Certains économistes qualifient ce type de technologies de RIT (Ready to be Implemented Technology). Les RIT c’est le meilleur procédé qui existe dans un domaine mais qui pour une raison ou une autre n’est pas encore adopté. C’est une technologie/pratique plus efficace que la technologie/pratique en vigueur sur le marché, mais qui pour une raison ou une autre n’est pas encore adoptée. Par exemple, les voitures électriques sont meilleures au niveau de l’impact environnemental que les voitures à moteur d’injection de dérivé du pétrole, cependant elles ne sont pas adoptées à large échelle à cause de l’indisponibilité des stations d’électricité par exemple.

Dans ce cas, comment reconnaît-on qu’une technologie ou une pratique est prête à devenir un standard ? Une technologie est prête à devenir un standard si elle est transparente à l’utilisateur.
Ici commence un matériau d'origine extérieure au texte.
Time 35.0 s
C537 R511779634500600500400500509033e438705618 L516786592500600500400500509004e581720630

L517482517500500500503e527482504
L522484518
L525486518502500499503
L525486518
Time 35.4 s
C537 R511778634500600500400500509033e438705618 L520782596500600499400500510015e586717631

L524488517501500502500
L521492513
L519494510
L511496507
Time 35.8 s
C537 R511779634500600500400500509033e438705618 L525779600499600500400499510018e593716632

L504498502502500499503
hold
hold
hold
En d’autres termes, une technologie devient un standard à partir du moment où elle ne demande pas plus de compétences à l’utilisateur que la technologie qu’elle va remplacer.
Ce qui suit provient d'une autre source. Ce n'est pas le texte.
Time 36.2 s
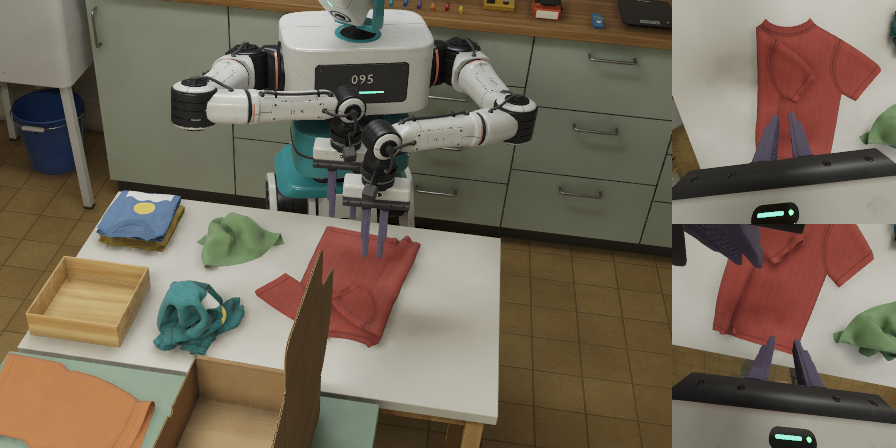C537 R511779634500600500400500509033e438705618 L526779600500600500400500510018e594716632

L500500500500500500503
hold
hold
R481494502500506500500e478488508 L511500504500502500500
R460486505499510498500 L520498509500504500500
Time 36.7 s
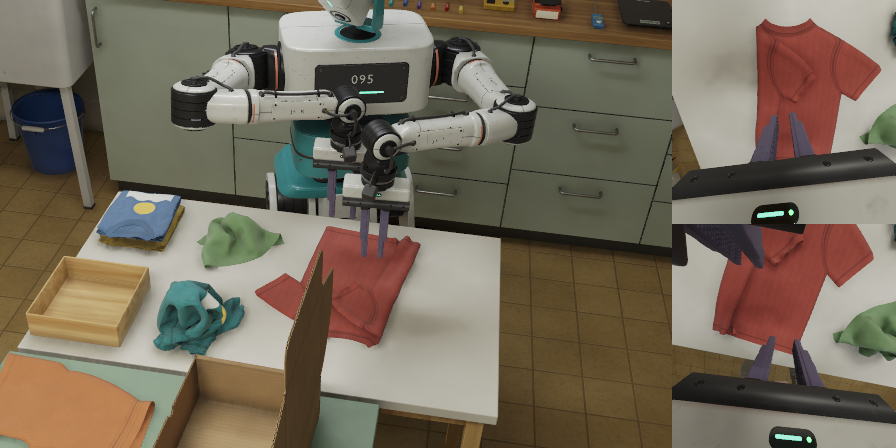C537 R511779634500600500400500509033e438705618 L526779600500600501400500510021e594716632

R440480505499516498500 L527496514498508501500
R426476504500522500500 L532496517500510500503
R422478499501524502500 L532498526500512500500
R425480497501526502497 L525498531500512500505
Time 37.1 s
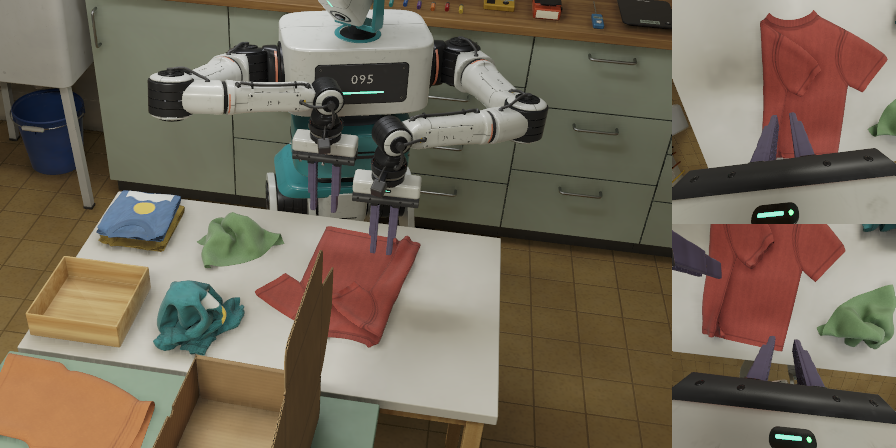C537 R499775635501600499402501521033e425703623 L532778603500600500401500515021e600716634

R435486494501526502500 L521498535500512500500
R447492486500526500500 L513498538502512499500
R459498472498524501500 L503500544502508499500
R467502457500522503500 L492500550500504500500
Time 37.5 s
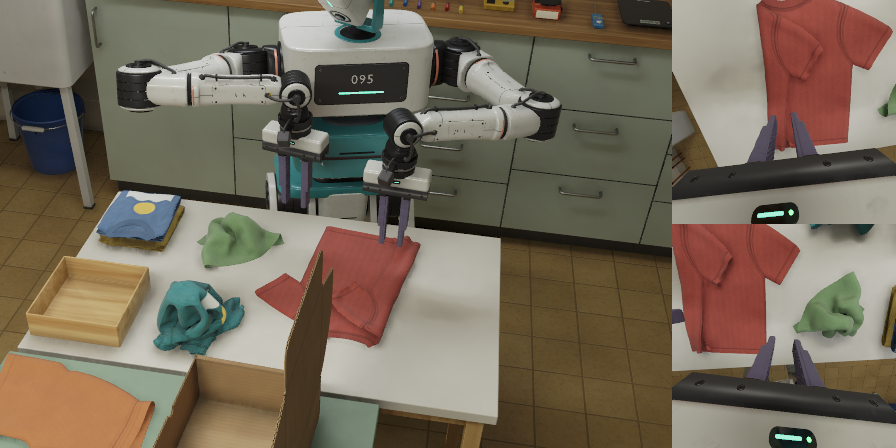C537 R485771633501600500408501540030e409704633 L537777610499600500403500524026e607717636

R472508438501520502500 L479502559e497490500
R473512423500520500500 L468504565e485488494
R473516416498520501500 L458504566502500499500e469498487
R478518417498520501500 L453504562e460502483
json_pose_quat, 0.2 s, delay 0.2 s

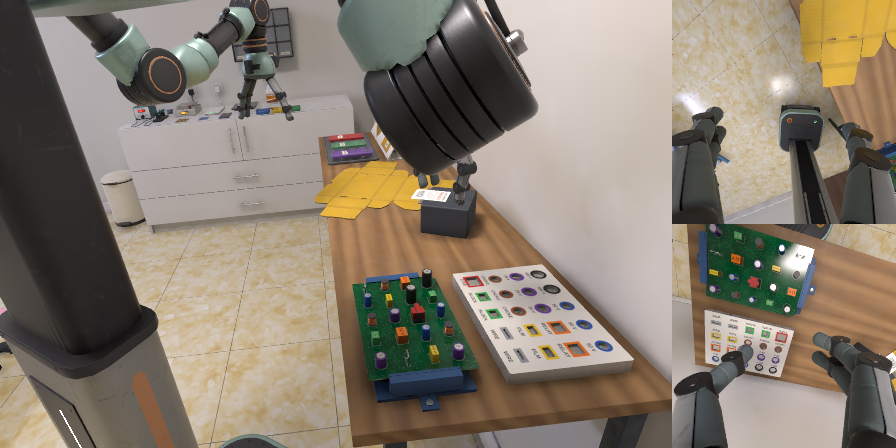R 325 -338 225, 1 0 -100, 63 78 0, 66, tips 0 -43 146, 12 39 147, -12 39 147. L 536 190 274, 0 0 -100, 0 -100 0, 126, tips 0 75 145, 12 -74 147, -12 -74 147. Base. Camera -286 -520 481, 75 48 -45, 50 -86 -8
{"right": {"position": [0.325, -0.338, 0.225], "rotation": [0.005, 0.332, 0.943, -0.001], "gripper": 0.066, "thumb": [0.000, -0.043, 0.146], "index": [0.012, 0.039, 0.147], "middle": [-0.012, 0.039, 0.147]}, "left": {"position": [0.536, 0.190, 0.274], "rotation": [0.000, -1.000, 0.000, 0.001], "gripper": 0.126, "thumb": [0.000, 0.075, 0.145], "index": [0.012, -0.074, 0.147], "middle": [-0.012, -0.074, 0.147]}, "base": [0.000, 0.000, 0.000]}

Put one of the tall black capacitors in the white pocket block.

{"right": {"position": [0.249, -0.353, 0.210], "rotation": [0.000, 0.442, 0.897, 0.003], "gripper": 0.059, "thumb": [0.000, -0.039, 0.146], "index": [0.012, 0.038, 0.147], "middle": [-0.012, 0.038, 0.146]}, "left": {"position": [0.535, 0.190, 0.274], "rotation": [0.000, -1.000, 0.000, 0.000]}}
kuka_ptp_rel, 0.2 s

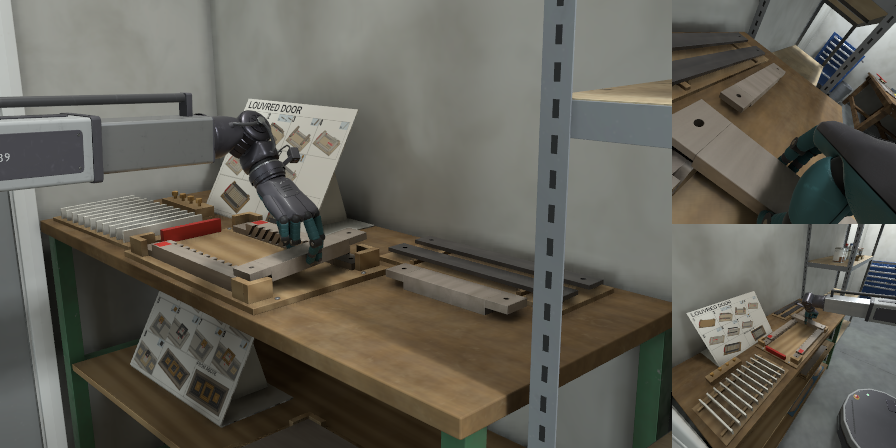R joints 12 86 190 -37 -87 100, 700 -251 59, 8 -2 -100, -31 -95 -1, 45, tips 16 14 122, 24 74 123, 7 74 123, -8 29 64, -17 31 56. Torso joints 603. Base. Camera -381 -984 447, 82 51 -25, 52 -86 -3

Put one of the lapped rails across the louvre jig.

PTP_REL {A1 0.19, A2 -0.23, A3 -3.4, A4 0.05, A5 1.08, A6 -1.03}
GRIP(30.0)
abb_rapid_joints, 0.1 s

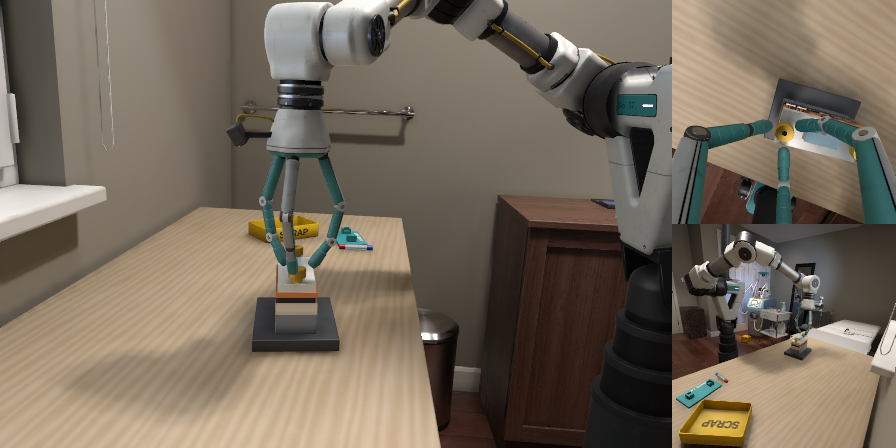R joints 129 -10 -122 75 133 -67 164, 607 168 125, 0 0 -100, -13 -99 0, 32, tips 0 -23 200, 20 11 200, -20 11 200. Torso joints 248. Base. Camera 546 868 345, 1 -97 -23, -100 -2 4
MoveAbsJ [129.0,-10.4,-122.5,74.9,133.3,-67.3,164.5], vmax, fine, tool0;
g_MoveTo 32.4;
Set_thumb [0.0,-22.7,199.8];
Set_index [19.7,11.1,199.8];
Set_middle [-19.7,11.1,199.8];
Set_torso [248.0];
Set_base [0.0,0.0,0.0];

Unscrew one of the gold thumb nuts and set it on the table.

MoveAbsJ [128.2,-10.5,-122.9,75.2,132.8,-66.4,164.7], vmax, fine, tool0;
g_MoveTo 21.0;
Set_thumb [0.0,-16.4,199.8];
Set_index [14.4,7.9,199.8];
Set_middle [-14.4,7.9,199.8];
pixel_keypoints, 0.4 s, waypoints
C’est ce principe de transparence à l’utilisateur qui explique la fameuse loi de Metcalfe selon laquelle « la valeur d’une technologie est proportionnelle au carré du nombre de personnes qui l’utilise ». C’est également ce qui justifie que le succès d’une technologie ne dépende pas des développeurs ou des utilisateurs spécialisés, mais des utilisateurs métiers. En matière de gestion de données, le SQL est aujourd’hui un langage très commode et une compétence possédée par tout analyste métier digne de ce nom.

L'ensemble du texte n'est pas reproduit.